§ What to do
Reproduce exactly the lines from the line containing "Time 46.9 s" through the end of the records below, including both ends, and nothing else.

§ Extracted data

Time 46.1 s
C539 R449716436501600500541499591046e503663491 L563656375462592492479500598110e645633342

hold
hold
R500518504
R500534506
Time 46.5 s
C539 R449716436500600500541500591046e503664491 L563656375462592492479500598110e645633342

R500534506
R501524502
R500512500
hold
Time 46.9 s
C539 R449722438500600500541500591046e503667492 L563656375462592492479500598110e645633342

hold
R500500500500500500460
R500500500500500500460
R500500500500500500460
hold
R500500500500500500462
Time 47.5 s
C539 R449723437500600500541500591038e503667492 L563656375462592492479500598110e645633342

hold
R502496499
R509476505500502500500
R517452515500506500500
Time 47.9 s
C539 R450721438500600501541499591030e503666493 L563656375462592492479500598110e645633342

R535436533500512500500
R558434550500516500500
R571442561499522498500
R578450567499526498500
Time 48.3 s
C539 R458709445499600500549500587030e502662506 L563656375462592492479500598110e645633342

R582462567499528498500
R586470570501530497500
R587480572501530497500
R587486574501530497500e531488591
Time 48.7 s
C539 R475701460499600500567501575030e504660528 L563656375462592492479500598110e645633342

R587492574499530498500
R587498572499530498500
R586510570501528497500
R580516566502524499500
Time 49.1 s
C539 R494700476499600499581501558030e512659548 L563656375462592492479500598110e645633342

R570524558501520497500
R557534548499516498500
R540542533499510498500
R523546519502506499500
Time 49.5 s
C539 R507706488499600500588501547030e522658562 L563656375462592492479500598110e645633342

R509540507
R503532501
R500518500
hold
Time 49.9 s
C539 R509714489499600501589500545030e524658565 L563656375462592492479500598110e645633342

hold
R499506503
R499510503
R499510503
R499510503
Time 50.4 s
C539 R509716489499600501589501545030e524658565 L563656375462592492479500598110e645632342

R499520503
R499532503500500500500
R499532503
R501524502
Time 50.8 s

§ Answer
Time 46.9 s
C539 R449722438500600500541500591046e503667492 L563656375462592492479500598110e645633342

hold
R500500500500500500460
R500500500500500500460
R500500500500500500460
hold
R500500500500500500462
Time 47.5 s
C539 R449723437500600500541500591038e503667492 L563656375462592492479500598110e645633342

hold
R502496499
R509476505500502500500
R517452515500506500500
Time 47.9 s
C539 R450721438500600501541499591030e503666493 L563656375462592492479500598110e645633342

R535436533500512500500
R558434550500516500500
R571442561499522498500
R578450567499526498500
Time 48.3 s
C539 R458709445499600500549500587030e502662506 L563656375462592492479500598110e645633342

R582462567499528498500
R586470570501530497500
R587480572501530497500
R587486574501530497500e531488591
Time 48.7 s
C539 R475701460499600500567501575030e504660528 L563656375462592492479500598110e645633342

R587492574499530498500
R587498572499530498500
R586510570501528497500
R580516566502524499500
Time 49.1 s
C539 R494700476499600499581501558030e512659548 L563656375462592492479500598110e645633342

R570524558501520497500
R557534548499516498500
R540542533499510498500
R523546519502506499500
Time 49.5 s
C539 R507706488499600500588501547030e522658562 L563656375462592492479500598110e645633342

R509540507
R503532501
R500518500
hold
Time 49.9 s
C539 R509714489499600501589500545030e524658565 L563656375462592492479500598110e645633342

hold
R499506503
R499510503
R499510503
R499510503
Time 50.4 s
C539 R509716489499600501589501545030e524658565 L563656375462592492479500598110e645632342

R499520503
R499532503500500500500
R499532503
R501524502
Time 50.8 s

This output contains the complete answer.